Satpol PP Kawal Pemilu

SuaraBanyuurip.comTotok Martono

Lamongan – Satuan polisi Pamong Praja (Satpol PP) Lamongan, Jawa Timur menerjunkan  satu peleton personil dan ratusan anggota Ketentraman dan Ketertiban Umum (Trantibum) selama pra dan pasca Pemilihan Umum Presiden (Pilpres).

Upaya ini dilakukan untuk mencegah terjadinya kericuhan dan menjaga suasana kondusif di wilayah Lamongan.

“Bersama aparat kepolisian Satpol PP bersiaga penuh mengamankan pelaksanaan pemilu,“ kata Kasi Penindakan dan Pengamanan Satpol PP Lamongan Helmy kepada SuaraBanyuurip.com, Kamis (10/7/2014).

Saat pelaksanaan coblosan Rabu (9/7/2014) kemarin, menurutnya, Satpol PP menerjunkan satu peleton beranggotakan 30 orang. “Pasukan dibagi dalam tiga regu masing-masing regu terdiri 10 orang, “ jelasnya.

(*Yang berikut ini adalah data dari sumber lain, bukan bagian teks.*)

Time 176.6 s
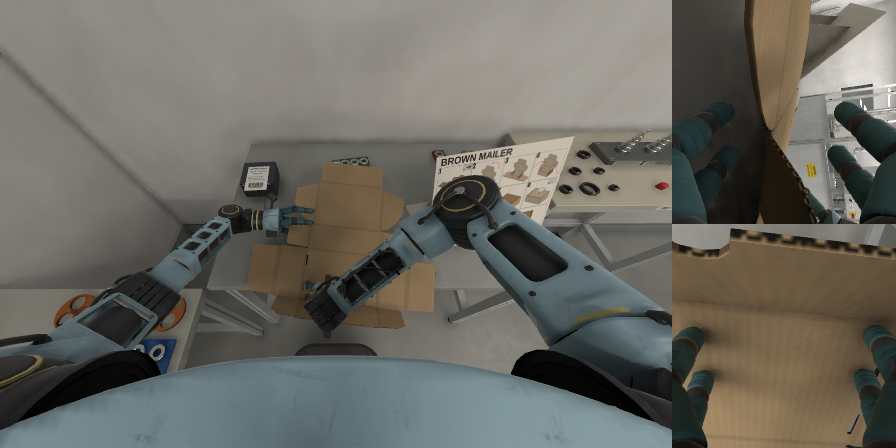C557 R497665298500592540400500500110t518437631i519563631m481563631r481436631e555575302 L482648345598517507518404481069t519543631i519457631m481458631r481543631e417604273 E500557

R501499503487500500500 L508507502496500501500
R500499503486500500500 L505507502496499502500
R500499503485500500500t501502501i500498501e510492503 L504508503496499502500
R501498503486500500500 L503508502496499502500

Untuk setiap regu bertugas memantau pelaksanaan pemilu di 7-8 Kecamatan. “Pengamanan bersifat mobile artinya pantau pindah dari satu Kecamatan ke Kecamatan lain,“ papar Helmy.

Untuk membantu pengamanan Pilpres di tingkat desa Satpol PP menerjunkan anggota Trantibum di 27 kecamatan yang ada. Pengamanan pemilu akan dilakukan hingga penghitungan suara (pleno) ditingkat KPU Lamongan selesai hingga tanggal 17 Juli 2014 mendatang.

Baca Juga :   Dianggap Meresahkan 7 Pengamen Diamankan

Dikonfirmasi terpisah Kasi Trantibum Kecamatan Babat Cucuk Subagyana mengatakan menerjunkan semua personilnya selama pelaksanaan Pilpres kemarin. “Kecamatan Babat merupakan barometer pilpres di Lamongan karena itu kami memberikan pengawalan ektra ketat di 21 desa dan 2 kelurahan yang ada, “ paparnya.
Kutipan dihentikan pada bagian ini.